If you’ve been in the studio lately, chances are you’ve noticed the beautiful leather tote, wallets and yoga mat straps in our merch section. They scream quality in an overwhelming “I need to own you now” type of way. We caught up with Myles, one half of Little Lion Man Leather to chat all things creativity, craftsmanship and going back to basics — sans social media.
How did Little Lion Man Leather initially begin?
“I started leatherwork four and a half years ago. I took a job with Alberta Health Services after I graduated from University running the diagnostic imaging unit and I hated it. I went home one day and decided I would just quit and figure it out from there. I’ve always been really hands-on and crafty with whatever projects I put my mind to. We had this really old bag in my family that lasted a super long time. I was intrigued as to why it lasted so long compared to all the others wallets and bags that had come and gone. After looking into it, I learned that more often than not the wrong kinds of leathers are being used. They’re machine stitched and essentially planned obsolesce where the products will fail after a year — and they know that. I wanted to get back to the idea of making things that will last forever. At first, you’ll like the products, but over time you’ll love them.”
How did you learn your craft?
“It was definitely trial by fire. I had no skills whatsoever. I started with simple projects and learned from there. I had a good mind for spacial reasoning and could see in my brain what I wanted to make. Some of the first things were pretty rough, but you get better every time.
Everything is made by hand, no machines are used at any part of the process besides the tannery where the leather comes from.
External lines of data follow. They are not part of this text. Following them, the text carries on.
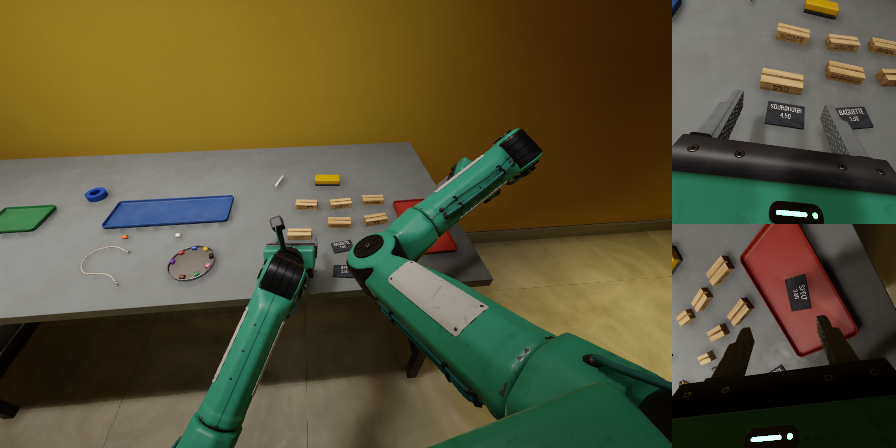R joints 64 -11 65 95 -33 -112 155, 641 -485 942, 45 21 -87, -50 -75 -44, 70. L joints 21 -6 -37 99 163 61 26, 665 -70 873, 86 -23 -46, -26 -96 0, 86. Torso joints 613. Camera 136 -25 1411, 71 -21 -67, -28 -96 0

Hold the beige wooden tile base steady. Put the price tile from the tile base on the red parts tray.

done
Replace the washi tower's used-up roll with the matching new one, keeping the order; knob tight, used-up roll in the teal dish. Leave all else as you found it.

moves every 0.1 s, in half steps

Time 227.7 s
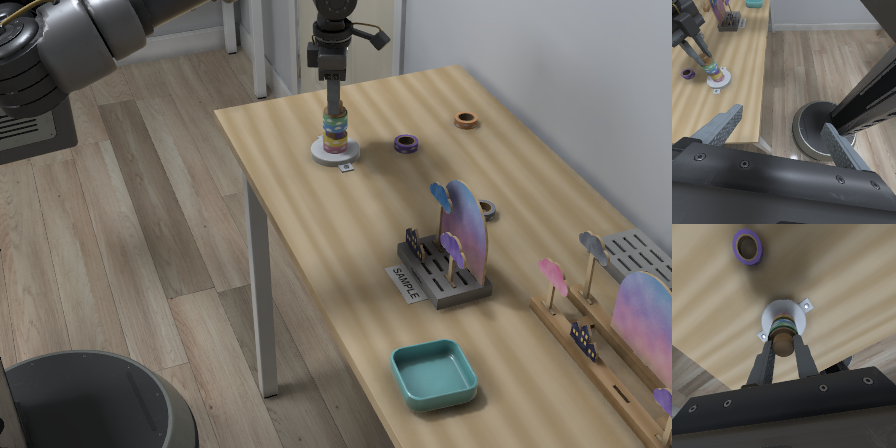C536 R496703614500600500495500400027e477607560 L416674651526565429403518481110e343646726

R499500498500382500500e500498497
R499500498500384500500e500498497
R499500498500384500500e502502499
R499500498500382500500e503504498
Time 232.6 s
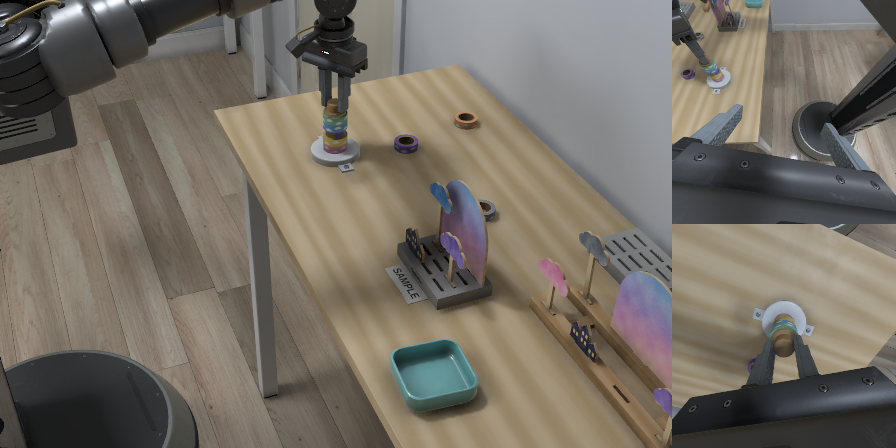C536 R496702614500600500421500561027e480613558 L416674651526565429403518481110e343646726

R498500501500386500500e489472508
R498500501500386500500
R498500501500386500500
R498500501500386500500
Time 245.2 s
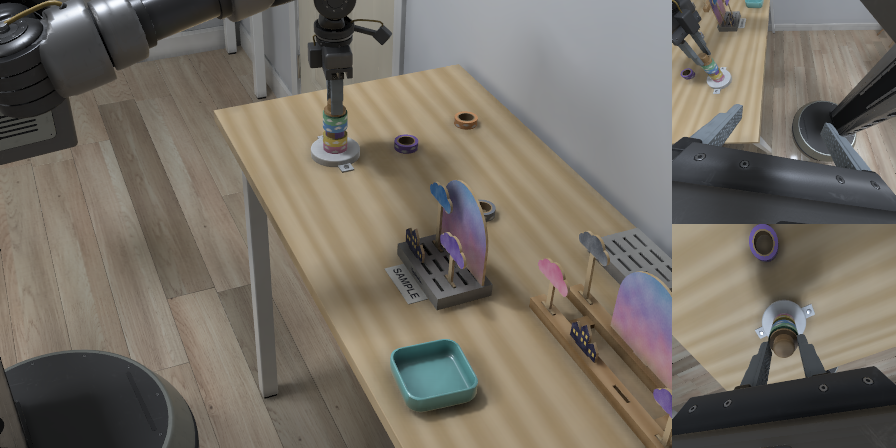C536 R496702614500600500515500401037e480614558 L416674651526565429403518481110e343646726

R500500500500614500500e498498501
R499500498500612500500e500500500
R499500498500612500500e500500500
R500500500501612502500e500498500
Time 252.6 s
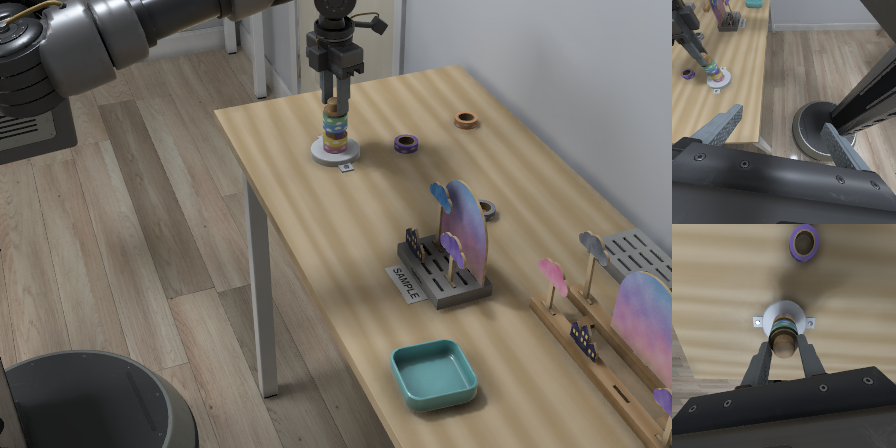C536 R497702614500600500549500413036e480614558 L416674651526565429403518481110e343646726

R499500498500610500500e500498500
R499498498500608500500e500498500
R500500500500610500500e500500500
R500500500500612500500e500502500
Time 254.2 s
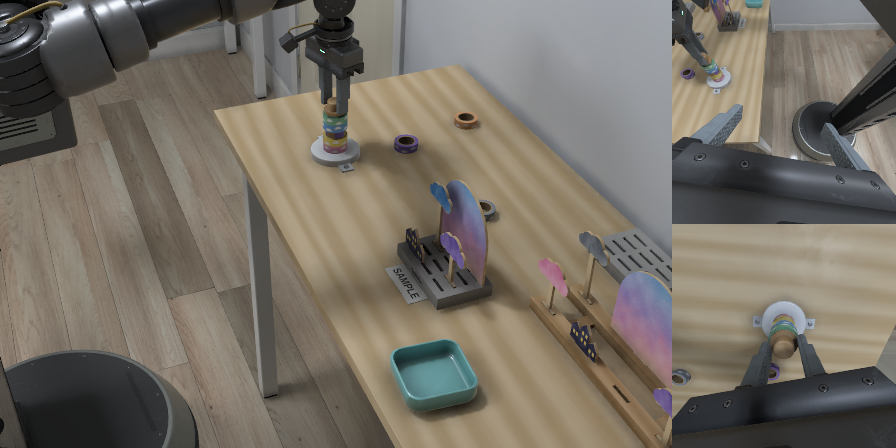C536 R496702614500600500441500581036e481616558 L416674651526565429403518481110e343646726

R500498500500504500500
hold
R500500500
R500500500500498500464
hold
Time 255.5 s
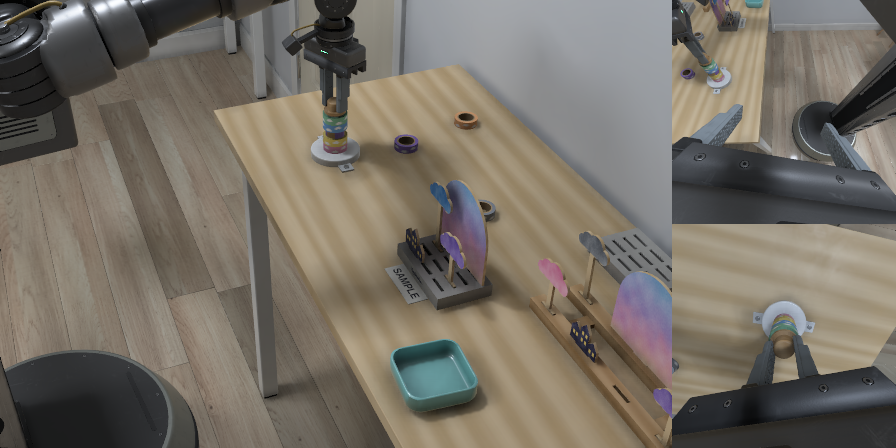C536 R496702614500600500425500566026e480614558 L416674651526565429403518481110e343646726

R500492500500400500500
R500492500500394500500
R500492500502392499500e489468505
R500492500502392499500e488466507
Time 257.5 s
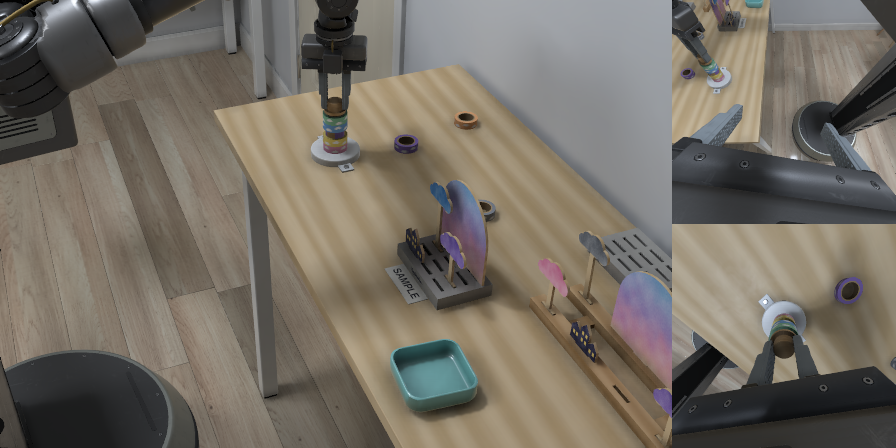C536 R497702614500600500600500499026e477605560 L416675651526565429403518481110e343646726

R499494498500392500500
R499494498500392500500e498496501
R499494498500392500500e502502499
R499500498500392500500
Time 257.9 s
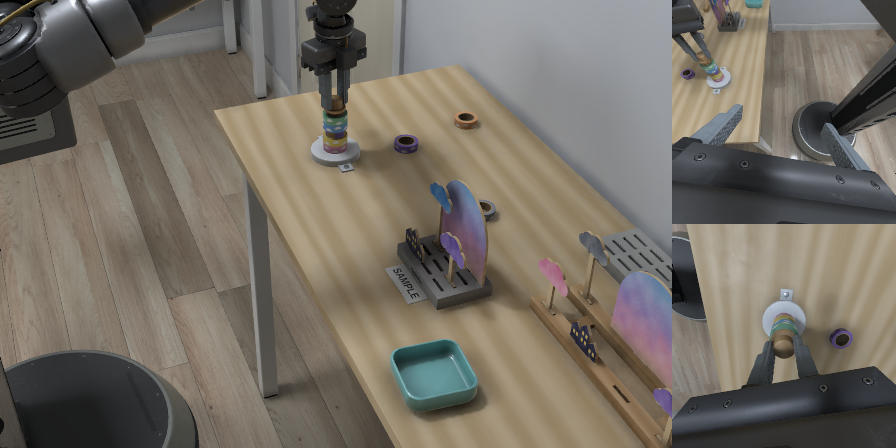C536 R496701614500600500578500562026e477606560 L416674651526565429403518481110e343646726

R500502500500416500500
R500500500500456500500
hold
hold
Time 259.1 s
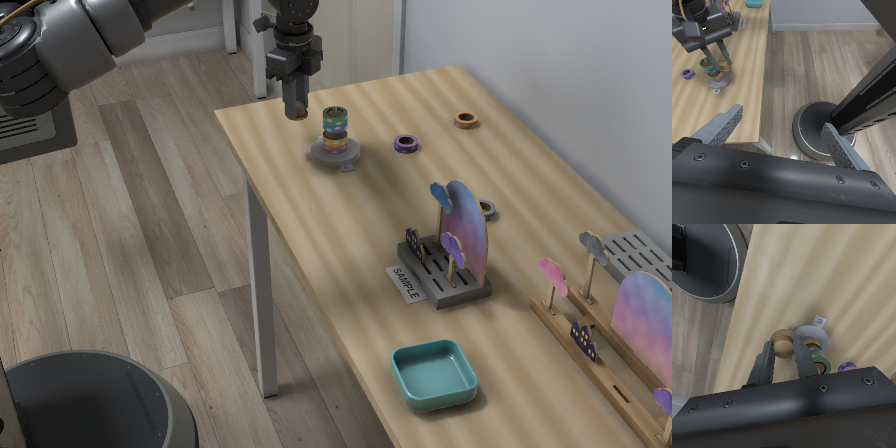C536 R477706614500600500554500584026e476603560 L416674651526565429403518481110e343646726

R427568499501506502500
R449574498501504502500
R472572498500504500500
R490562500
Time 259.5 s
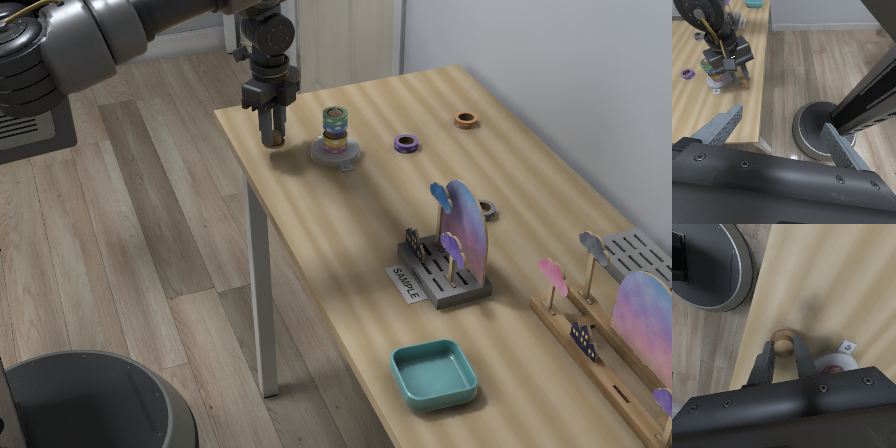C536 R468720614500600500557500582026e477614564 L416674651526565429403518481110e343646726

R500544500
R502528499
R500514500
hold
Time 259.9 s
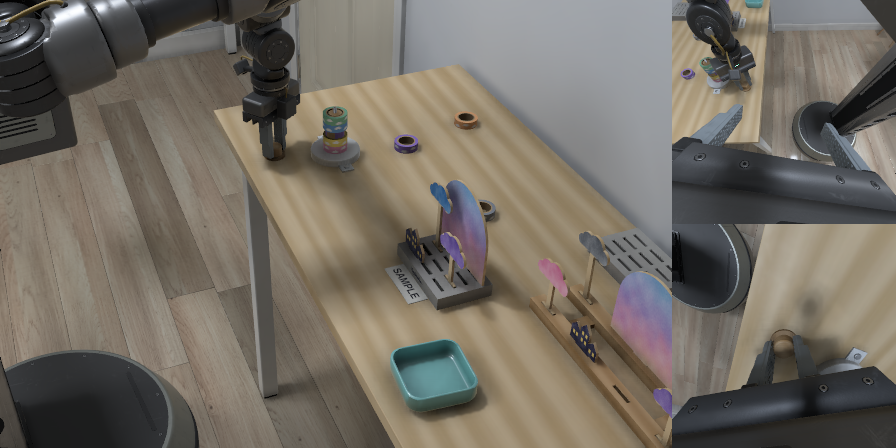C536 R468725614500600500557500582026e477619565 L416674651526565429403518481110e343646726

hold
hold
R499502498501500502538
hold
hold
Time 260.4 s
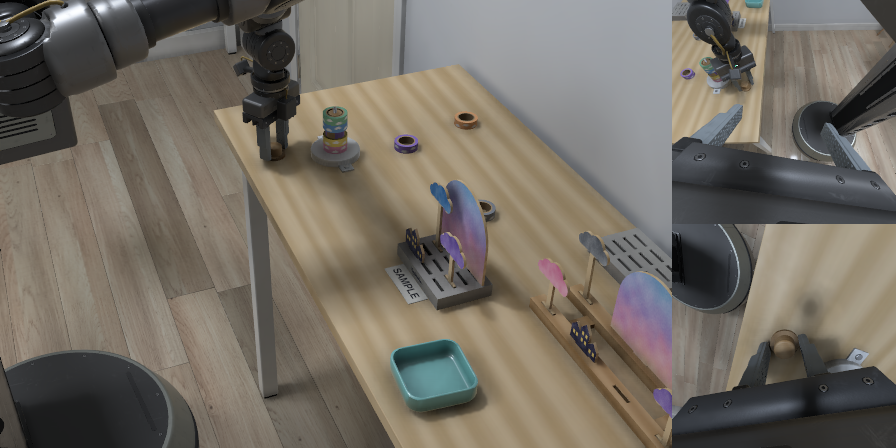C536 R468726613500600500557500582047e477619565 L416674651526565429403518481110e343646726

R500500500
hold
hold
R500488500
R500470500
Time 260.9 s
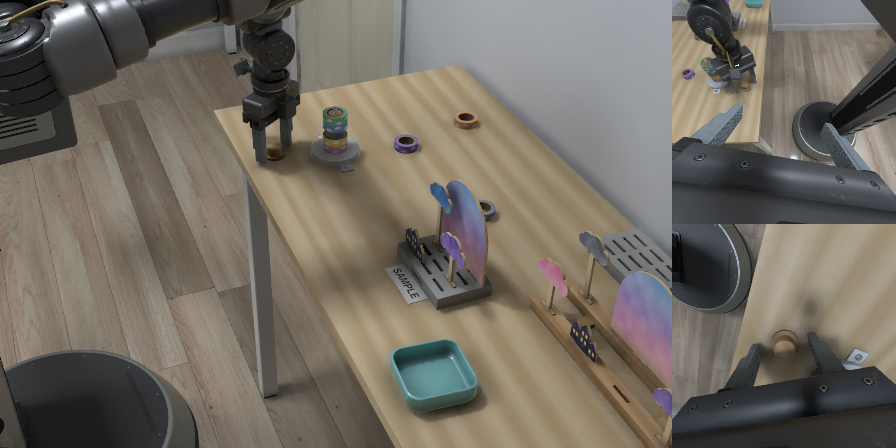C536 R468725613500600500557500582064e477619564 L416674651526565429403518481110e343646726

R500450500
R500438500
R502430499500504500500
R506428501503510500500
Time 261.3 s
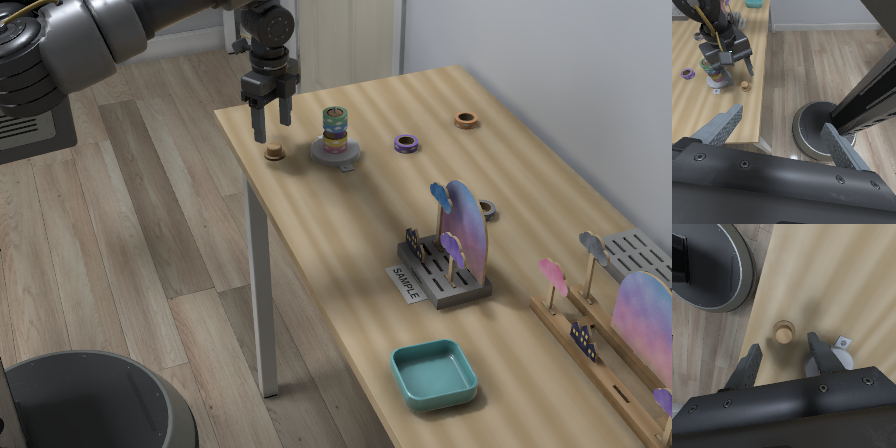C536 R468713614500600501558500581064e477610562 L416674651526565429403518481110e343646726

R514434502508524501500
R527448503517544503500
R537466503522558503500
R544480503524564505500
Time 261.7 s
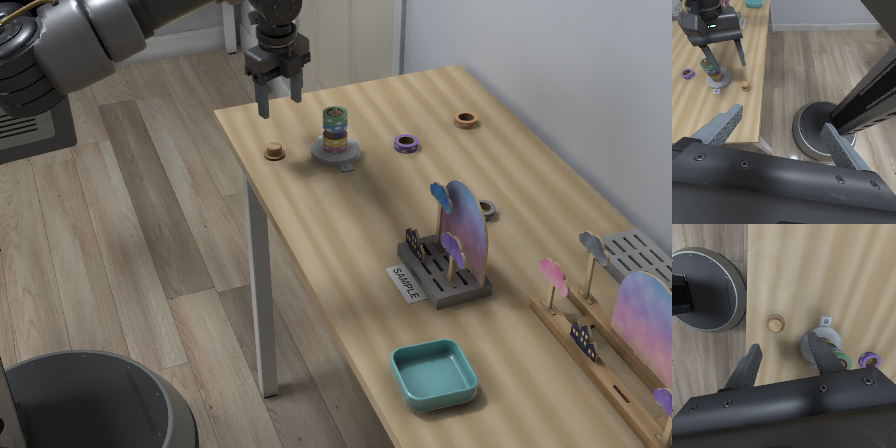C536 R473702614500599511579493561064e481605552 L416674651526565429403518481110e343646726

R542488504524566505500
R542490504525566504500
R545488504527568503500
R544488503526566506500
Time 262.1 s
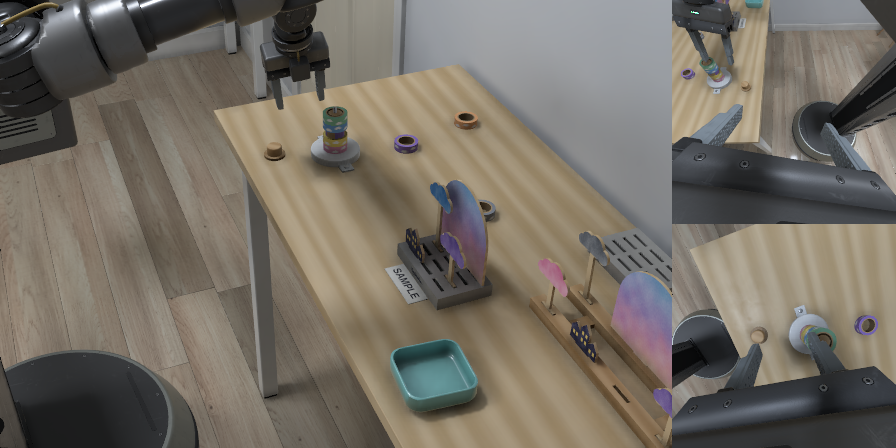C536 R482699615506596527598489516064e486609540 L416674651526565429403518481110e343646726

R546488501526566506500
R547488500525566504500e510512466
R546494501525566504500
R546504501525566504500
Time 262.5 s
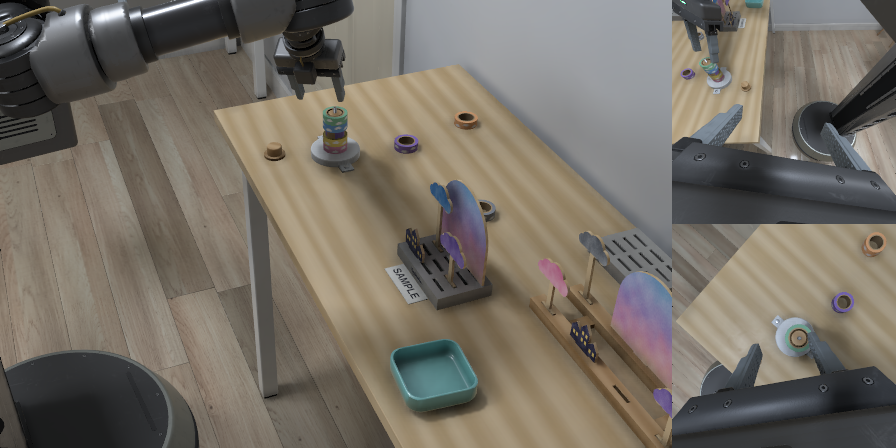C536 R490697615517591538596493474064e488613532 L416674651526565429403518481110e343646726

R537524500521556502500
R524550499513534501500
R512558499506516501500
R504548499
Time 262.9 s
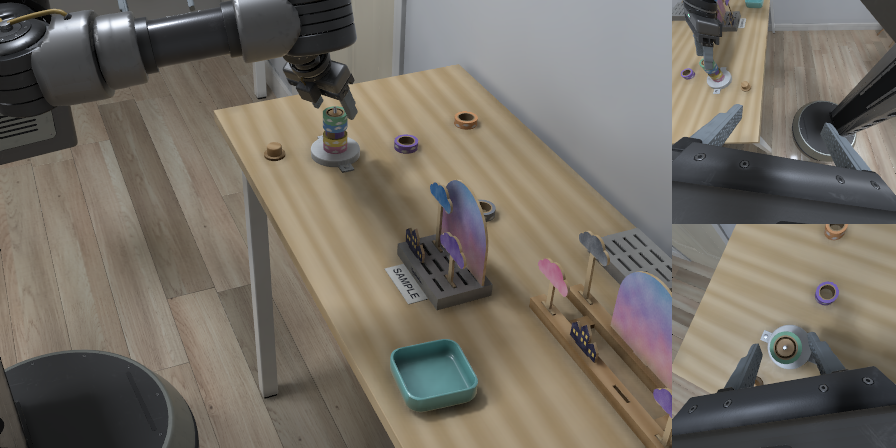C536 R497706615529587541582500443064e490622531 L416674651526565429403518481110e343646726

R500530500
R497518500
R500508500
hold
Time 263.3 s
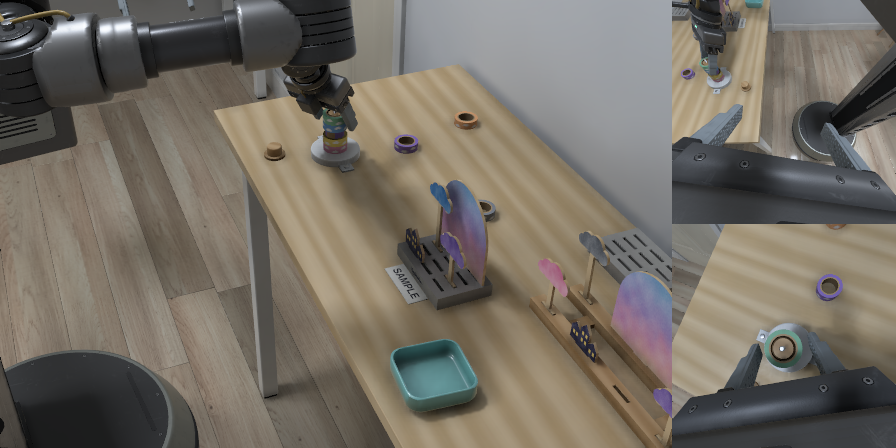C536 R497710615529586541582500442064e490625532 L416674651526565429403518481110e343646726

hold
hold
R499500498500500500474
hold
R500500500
Essentially our work is completely portable and could be offgrid. All hand cut, hand edged, hand stitched. The quality stays really high with the saddle stitching technique we use. It’s labour intensive, of course — but that’s what creates quality.
Leather is super cool. It’s really flexible, dynamic and luxurious. It’s high stakes because it’s expensive to work with but that’s the fun of it. It’s adaptable to all different projects — we’ve done banjo straps, belts, bags, wallets, rifle cases, menus for restaurants, coasters, wedding gifts, cigar pouches etc… People love wrapping stuff in leather. It’s just better that way.”
Looking back, what has been one of the most rewarding memories of LLM?
“We made this really simple wallet that a dude bought at the market. He told us he always ripped through wallets — once every six months regardless of how robust they were. He said he’d ‘gamble on it’ and hastily gave our products a go. Now, he’ll always come say hi at the markets and show us that his wallet is still going strong four years later. That’s honestly what this is all about. That guy was just searching for a wallet that fit his essential daily carry and he’s still excited about it. That’s the satisfaction I get from all of this.”
What’s it been like running a business with your brother Connor?
“We get along so well that it was a no brainer to work together on this. There’s no conflict it just feels easy. We’re really just on the same page in trying to elevate the craft to the highest level, no matter what is said. It’s important to challenge each other so that mediocrity doesn’t become the norm — even if it’s hypercritical. We’re really inspired by Japanese leather work, as it’s taken more seriously there then anywhere else in the world. The quality of work you can get in Japan is absolutely stunning.”
What’s it about LLM that is different?
“I’ve always wanted to do something like this but never knew it was possible. The feedback we are getting gives us the confidence to keep going with it. I want to make leather products that are the absolute best because it would be sweet for Calgary, and that’s what it comes down to. Being here for 31 years, we don’t have all the cool projects that a lot of bigger cities have but there’s no reason why we can’t. There’s a real movement of people here who are now trying to change the culture and make it the real deal. Our focus isn’t on moving goods out all over the world. We want to hone in on the craftsmanship and that happens right here. We can then take it one step further as new contracts arise. The drawback is that yes, this is slow. But it’s more rewarding this way. I think people need to communicate face to face in this world. It’s easy to just go through the motions without slowing down or thinking about things. [With LLM] people come down to our shop, have a whiskey or a tea and collaborate on what they want. If there’s an idea they can conceive, chances are we can make it a reality!”
What’s next for LLM?
“A few years back I worked with a boot maker down in in Pendleton, Oregon for a month. I learned the basis of boot making and to this day I still throw around the idea of pursuing that. You do run the risk of narrowing yourself because I would have to shift my entire focus, but there’s a lot of potential for a cool custom boot program to create a smart pair of boots that are made the right way. Think light-weight, waterproof, all leather construction that could be re-soled over time. Time will tell!”